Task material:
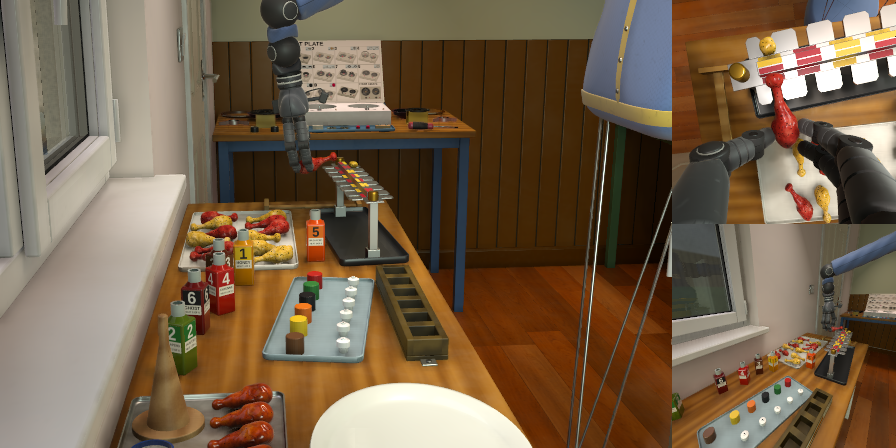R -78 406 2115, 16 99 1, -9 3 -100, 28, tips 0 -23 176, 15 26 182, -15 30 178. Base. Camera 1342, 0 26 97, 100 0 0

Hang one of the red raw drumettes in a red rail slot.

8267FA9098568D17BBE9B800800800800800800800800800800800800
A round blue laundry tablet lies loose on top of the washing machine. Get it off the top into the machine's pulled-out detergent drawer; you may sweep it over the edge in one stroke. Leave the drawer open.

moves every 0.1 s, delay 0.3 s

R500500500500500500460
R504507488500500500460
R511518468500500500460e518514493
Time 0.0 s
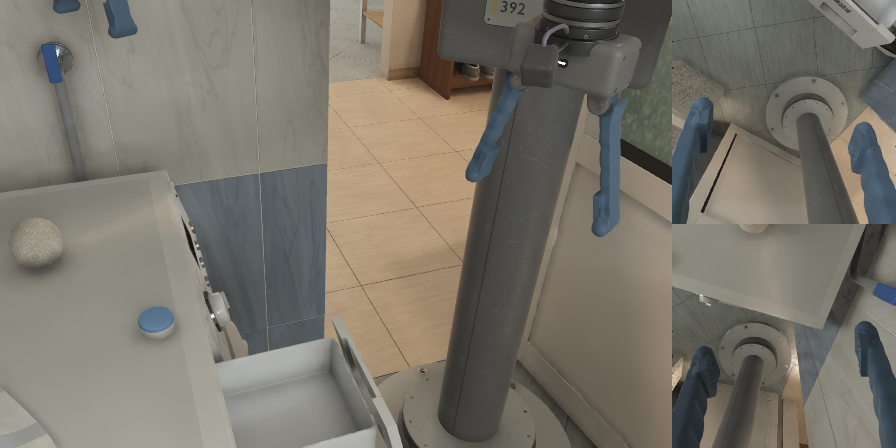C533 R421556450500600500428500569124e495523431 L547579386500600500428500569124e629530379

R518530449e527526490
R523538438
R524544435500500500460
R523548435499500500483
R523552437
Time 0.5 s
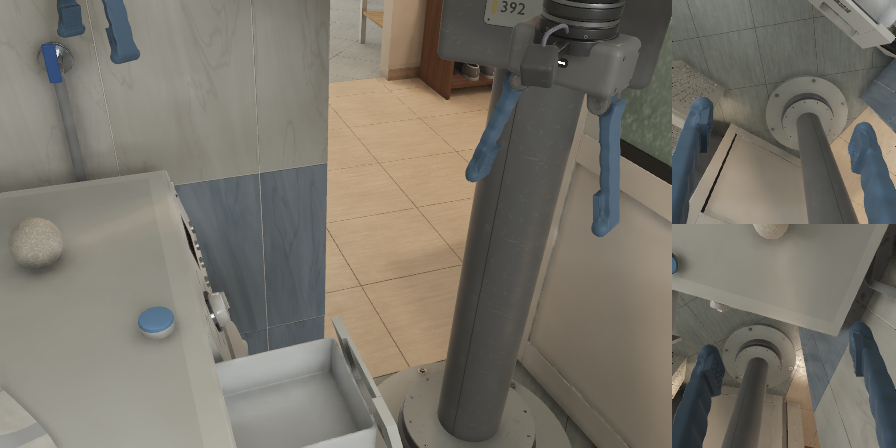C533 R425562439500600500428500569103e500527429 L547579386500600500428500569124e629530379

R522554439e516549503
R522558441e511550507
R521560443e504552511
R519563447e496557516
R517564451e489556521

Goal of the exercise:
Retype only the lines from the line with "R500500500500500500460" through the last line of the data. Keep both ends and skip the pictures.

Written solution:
R500500500500500500460
R504507488500500500460
R511518468500500500460e518514493
Time 0.0 s
C533 R421556450500600500428500569124e495523431 L547579386500600500428500569124e629530379

R518530449e527526490
R523538438
R524544435500500500460
R523548435499500500483
R523552437
Time 0.5 s
C533 R425562439500600500428500569103e500527429 L547579386500600500428500569124e629530379

R522554439e516549503
R522558441e511550507
R521560443e504552511
R519563447e496557516
R517564451e489556521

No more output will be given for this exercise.